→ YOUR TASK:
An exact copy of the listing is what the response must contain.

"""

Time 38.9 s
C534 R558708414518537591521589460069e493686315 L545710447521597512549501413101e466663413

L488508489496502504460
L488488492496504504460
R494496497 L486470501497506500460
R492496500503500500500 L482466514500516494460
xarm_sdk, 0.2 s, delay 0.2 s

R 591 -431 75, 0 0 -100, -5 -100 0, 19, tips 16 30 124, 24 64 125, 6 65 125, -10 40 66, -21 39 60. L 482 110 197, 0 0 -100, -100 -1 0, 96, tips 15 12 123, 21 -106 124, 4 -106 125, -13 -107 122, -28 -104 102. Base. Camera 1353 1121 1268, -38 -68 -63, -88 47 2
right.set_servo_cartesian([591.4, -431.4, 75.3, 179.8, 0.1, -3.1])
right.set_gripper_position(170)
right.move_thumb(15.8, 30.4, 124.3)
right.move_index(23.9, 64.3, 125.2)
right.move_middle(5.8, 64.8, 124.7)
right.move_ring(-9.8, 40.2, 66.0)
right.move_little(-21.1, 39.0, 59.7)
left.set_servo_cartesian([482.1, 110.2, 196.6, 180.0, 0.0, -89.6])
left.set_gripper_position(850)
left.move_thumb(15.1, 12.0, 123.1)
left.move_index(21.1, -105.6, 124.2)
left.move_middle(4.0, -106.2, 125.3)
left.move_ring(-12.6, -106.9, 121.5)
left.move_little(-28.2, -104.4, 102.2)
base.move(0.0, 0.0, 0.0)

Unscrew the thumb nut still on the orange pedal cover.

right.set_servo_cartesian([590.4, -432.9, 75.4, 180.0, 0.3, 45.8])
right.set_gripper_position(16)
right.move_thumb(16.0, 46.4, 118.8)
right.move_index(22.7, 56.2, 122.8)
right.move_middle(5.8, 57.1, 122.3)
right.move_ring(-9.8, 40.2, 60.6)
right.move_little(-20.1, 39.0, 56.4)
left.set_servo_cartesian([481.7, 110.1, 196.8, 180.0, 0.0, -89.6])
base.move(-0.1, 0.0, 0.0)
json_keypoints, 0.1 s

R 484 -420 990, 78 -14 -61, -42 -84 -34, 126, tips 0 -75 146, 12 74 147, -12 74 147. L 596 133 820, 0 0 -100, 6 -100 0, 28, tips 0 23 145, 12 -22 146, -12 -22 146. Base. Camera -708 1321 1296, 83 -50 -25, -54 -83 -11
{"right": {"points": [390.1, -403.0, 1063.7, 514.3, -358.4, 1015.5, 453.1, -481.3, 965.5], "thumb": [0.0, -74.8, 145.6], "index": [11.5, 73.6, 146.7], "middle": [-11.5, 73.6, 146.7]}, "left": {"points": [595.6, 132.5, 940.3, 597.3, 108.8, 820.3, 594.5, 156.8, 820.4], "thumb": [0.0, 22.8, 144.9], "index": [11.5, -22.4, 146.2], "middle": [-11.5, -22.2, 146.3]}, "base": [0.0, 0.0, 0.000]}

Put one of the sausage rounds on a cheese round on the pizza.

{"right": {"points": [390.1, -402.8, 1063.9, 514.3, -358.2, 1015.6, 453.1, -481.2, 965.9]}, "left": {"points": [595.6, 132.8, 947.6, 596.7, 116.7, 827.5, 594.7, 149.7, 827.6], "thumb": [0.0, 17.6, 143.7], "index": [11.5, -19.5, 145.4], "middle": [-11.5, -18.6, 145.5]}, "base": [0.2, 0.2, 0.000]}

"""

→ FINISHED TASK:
Time 38.9 s
C534 R558708414518537591521589460069e493686315 L545710447521597512549501413101e466663413

L488508489496502504460
L488488492496504504460
R494496497 L486470501497506500460
R492496500503500500500 L482466514500516494460
xarm_sdk, 0.2 s, delay 0.2 s

R 591 -431 75, 0 0 -100, -5 -100 0, 19, tips 16 30 124, 24 64 125, 6 65 125, -10 40 66, -21 39 60. L 482 110 197, 0 0 -100, -100 -1 0, 96, tips 15 12 123, 21 -106 124, 4 -106 125, -13 -107 122, -28 -104 102. Base. Camera 1353 1121 1268, -38 -68 -63, -88 47 2
right.set_servo_cartesian([591.4, -431.4, 75.3, 179.8, 0.1, -3.1])
right.set_gripper_position(170)
right.move_thumb(15.8, 30.4, 124.3)
right.move_index(23.9, 64.3, 125.2)
right.move_middle(5.8, 64.8, 124.7)
right.move_ring(-9.8, 40.2, 66.0)
right.move_little(-21.1, 39.0, 59.7)
left.set_servo_cartesian([482.1, 110.2, 196.6, 180.0, 0.0, -89.6])
left.set_gripper_position(850)
left.move_thumb(15.1, 12.0, 123.1)
left.move_index(21.1, -105.6, 124.2)
left.move_middle(4.0, -106.2, 125.3)
left.move_ring(-12.6, -106.9, 121.5)
left.move_little(-28.2, -104.4, 102.2)
base.move(0.0, 0.0, 0.0)

Unscrew the thumb nut still on the orange pedal cover.

right.set_servo_cartesian([590.4, -432.9, 75.4, 180.0, 0.3, 45.8])
right.set_gripper_position(16)
right.move_thumb(16.0, 46.4, 118.8)
right.move_index(22.7, 56.2, 122.8)
right.move_middle(5.8, 57.1, 122.3)
right.move_ring(-9.8, 40.2, 60.6)
right.move_little(-20.1, 39.0, 56.4)
left.set_servo_cartesian([481.7, 110.1, 196.8, 180.0, 0.0, -89.6])
base.move(-0.1, 0.0, 0.0)
json_keypoints, 0.1 s

R 484 -420 990, 78 -14 -61, -42 -84 -34, 126, tips 0 -75 146, 12 74 147, -12 74 147. L 596 133 820, 0 0 -100, 6 -100 0, 28, tips 0 23 145, 12 -22 146, -12 -22 146. Base. Camera -708 1321 1296, 83 -50 -25, -54 -83 -11
{"right": {"points": [390.1, -403.0, 1063.7, 514.3, -358.4, 1015.5, 453.1, -481.3, 965.5], "thumb": [0.0, -74.8, 145.6], "index": [11.5, 73.6, 146.7], "middle": [-11.5, 73.6, 146.7]}, "left": {"points": [595.6, 132.5, 940.3, 597.3, 108.8, 820.3, 594.5, 156.8, 820.4], "thumb": [0.0, 22.8, 144.9], "index": [11.5, -22.4, 146.2], "middle": [-11.5, -22.2, 146.3]}, "base": [0.0, 0.0, 0.000]}

Put one of the sausage rounds on a cheese round on the pizza.

{"right": {"points": [390.1, -402.8, 1063.9, 514.3, -358.2, 1015.6, 453.1, -481.2, 965.9]}, "left": {"points": [595.6, 132.8, 947.6, 596.7, 116.7, 827.5, 594.7, 149.7, 827.6], "thumb": [0.0, 17.6, 143.7], "index": [11.5, -19.5, 145.4], "middle": [-11.5, -18.6, 145.5]}, "base": [0.2, 0.2, 0.000]}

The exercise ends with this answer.